Photo by khalampre/FlickrCC
There's a theory that humans first discovered wine when a hungry soul chanced upon some wild vines in late fall, their bunches well past ripe, rotten and slightly fuzzy with a blush of mold. Their taste would have been unlike other grapes, the skin having little resistance, bold and spicy with a little effervescence. But what really made them different was what happened afterward! Definitely a heightened sense of euphoria, perhaps a new-found ability to dance, possibly uncontrollable laughter or intense and profound conversation, and maybe after several bunches the fool-hearted courage was mustered to finally show that damned saber-toothed tiger who was boss.
What is quite clear from that first encounter is that the element of wine that kept us coming back was its ability to make us drunk! As we have evolved, so have our reasons for loving wine. But it is surely the transformative power of drunkenness that initially propelled wine from rotten grapes to the level of the spiritually transcendent beverage of the Elysium mysteries of the ancient Greeks, as Elijah's drink of choice at Passover or as a reasonable substitute for the blood of the son of the Christian God.
It was also Mohammed's personal experience with the misuse of wine's power that forced him to suggest wine should only be reserved for those that have obtained paradise in Islam, where it is said that wine will flow from fountains (God willing, it is Quintessa).
Where does this idea of wine as a sacred beverage come from?
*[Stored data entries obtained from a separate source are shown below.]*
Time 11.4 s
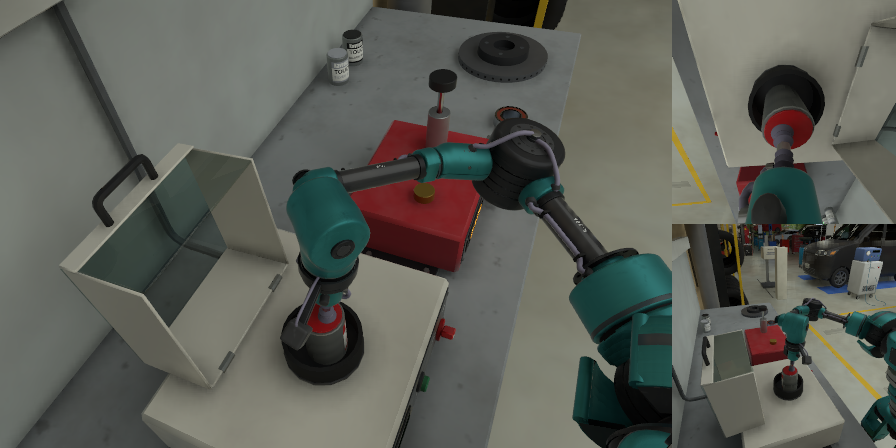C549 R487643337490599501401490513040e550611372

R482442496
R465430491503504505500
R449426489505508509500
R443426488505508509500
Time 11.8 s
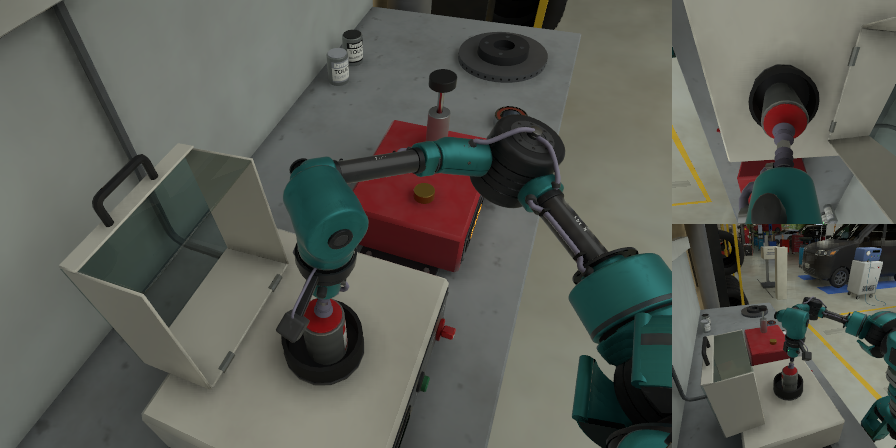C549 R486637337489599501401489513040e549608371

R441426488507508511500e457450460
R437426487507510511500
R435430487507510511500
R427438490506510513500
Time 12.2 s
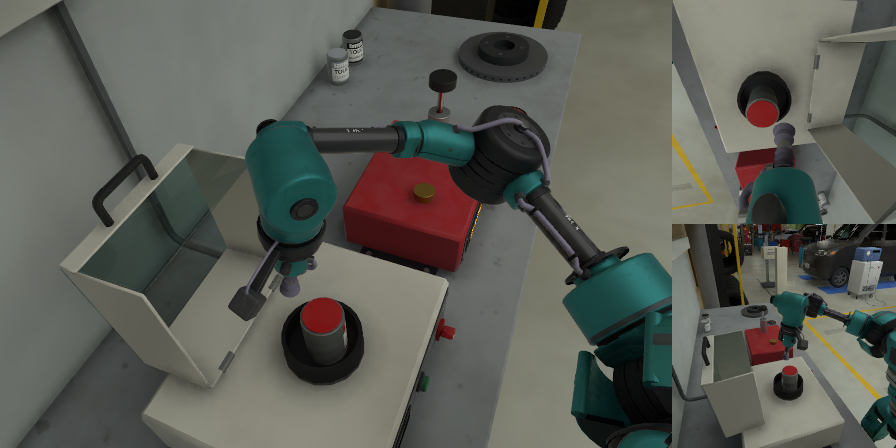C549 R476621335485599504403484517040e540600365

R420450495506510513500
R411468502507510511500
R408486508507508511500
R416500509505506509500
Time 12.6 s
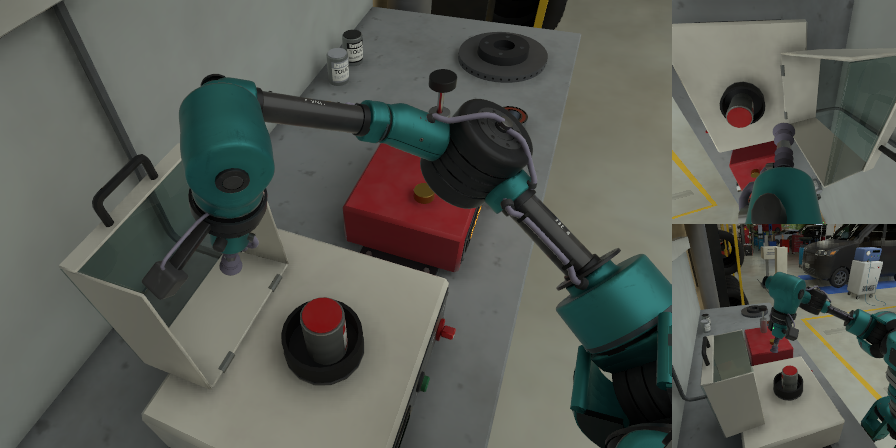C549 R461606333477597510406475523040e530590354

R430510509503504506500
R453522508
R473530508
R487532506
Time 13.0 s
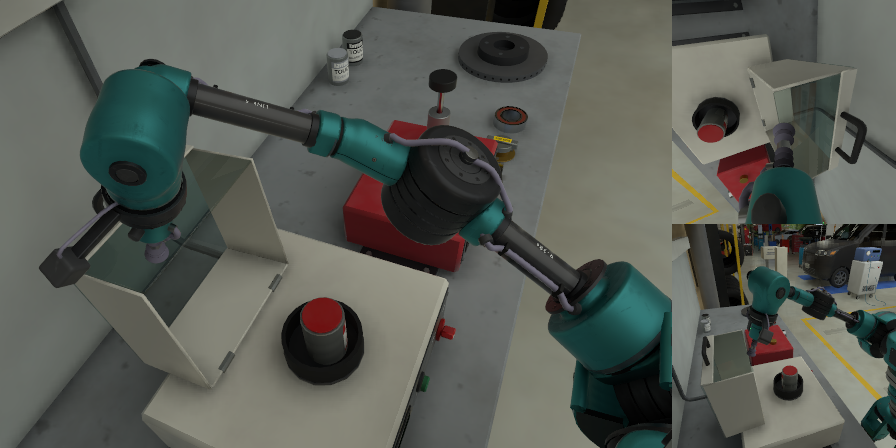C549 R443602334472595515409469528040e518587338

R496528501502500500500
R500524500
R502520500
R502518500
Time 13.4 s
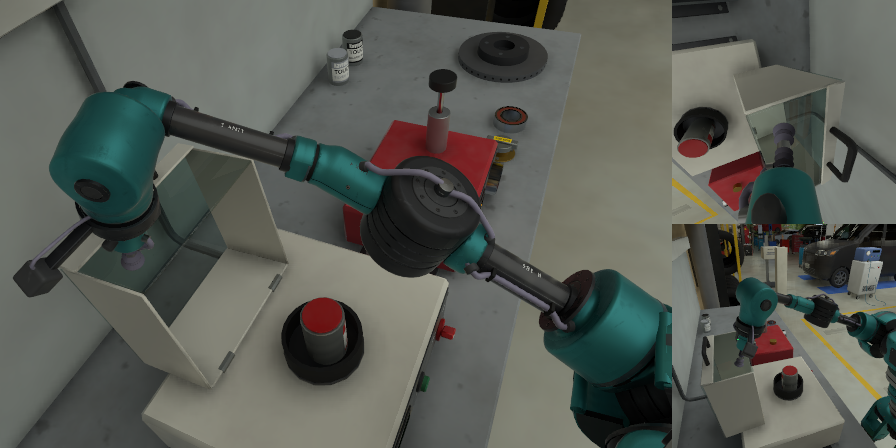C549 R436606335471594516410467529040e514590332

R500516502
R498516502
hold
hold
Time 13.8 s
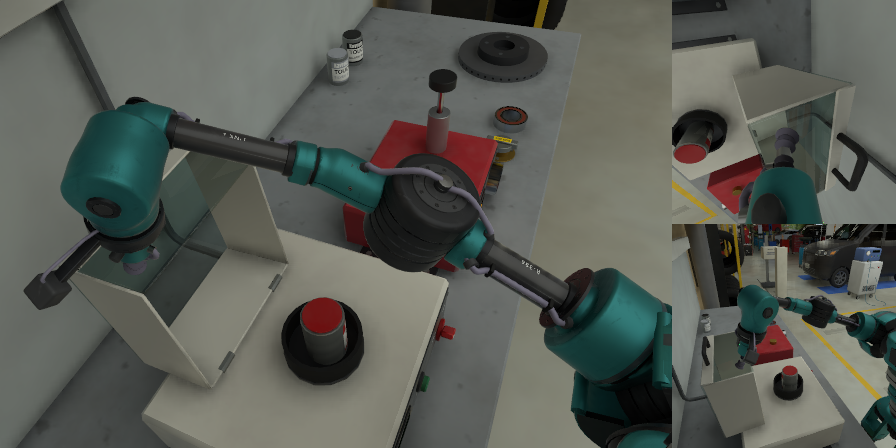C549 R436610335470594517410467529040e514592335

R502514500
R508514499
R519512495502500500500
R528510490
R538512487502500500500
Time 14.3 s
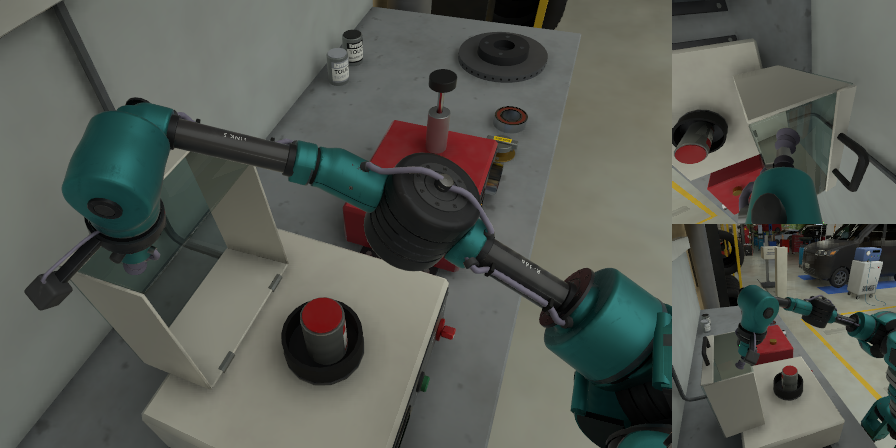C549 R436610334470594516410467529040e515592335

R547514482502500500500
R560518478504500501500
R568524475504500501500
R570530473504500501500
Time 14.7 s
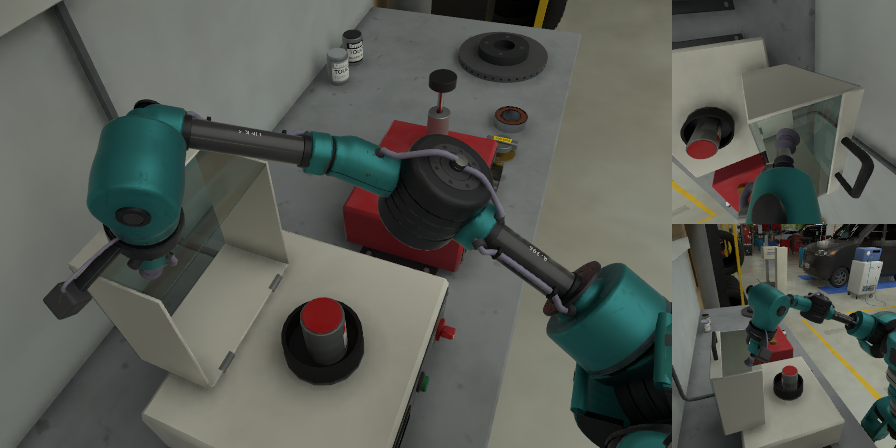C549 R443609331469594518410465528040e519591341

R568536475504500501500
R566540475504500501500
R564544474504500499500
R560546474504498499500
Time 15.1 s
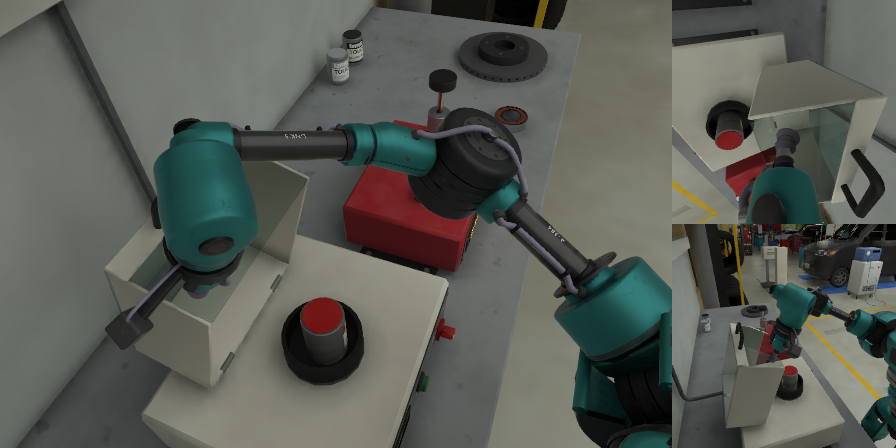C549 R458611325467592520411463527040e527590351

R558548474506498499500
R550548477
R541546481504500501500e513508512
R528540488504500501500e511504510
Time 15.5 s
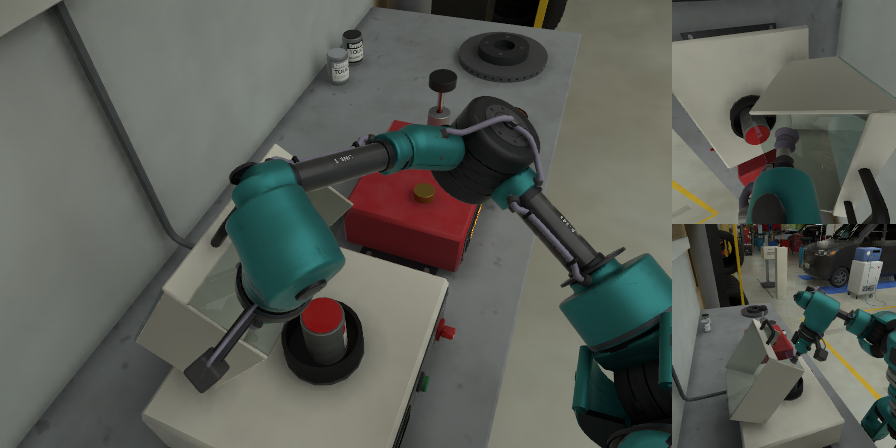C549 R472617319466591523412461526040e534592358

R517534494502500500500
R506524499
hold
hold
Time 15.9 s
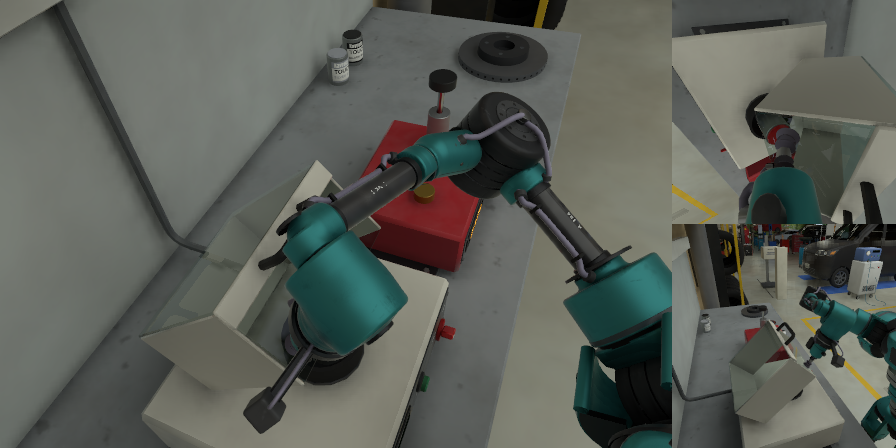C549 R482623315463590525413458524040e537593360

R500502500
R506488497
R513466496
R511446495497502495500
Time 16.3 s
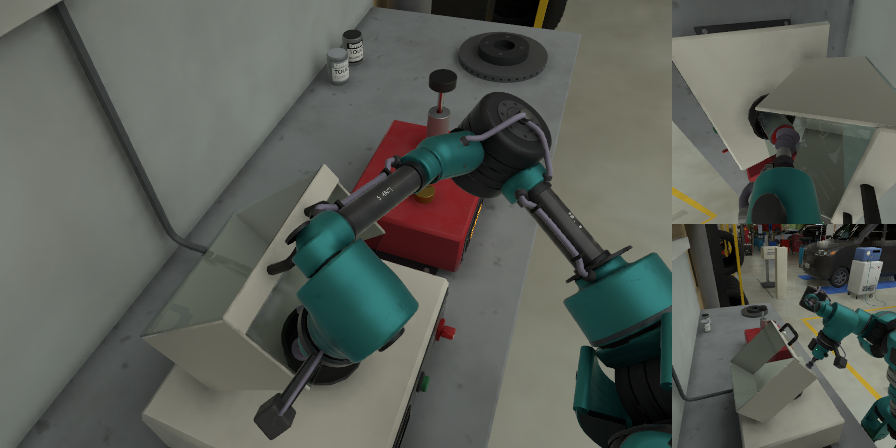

This is difficult to trace back through history, as in order for something to be documented, it must be written down. So we must rephrase the question to, "When did humans first start to write about wine?" This is when we find something very interesting.
It is believed that writing began in several places around the world in about 3500 B.C.E. In Egypt the first writing was done in hieroglyphics or pictorial writing and the earliest form of this style of writing contains characters representing specialized terms for grapes (yrp), raisins (wnsy), grapevines (yarrt), and wine press (smw).
Graphic by Aaron Pott and Max Fisher
The Egyptian demon-god Shesmu, whose name includes the word for wine press, was a god of the underworld who was associated with wine, oils for embalming, and most importantly pronounced judgment over dead souls, giving wine to the good and tearing off the heads of the evil, throwing them into the wine press and converting their blood into wine.
In the 1980s, in tombs excavated in Juxian, China of the Neothlithic Dawenkou Culture (4500-2500 B.C.E.), 20 wine vessels were found, which provide clues to the earliest of Chinese characters. Archaeologists and paleographers have since recognized 14 of the more than 20 drawings as pictographs and deciphered them as seven characters, including fan (ordinary), nan (south), and xiang (enjoy).
So it seems that not only was wine important enough to us to write about, but it seems that it was one of the first things that we wrote about!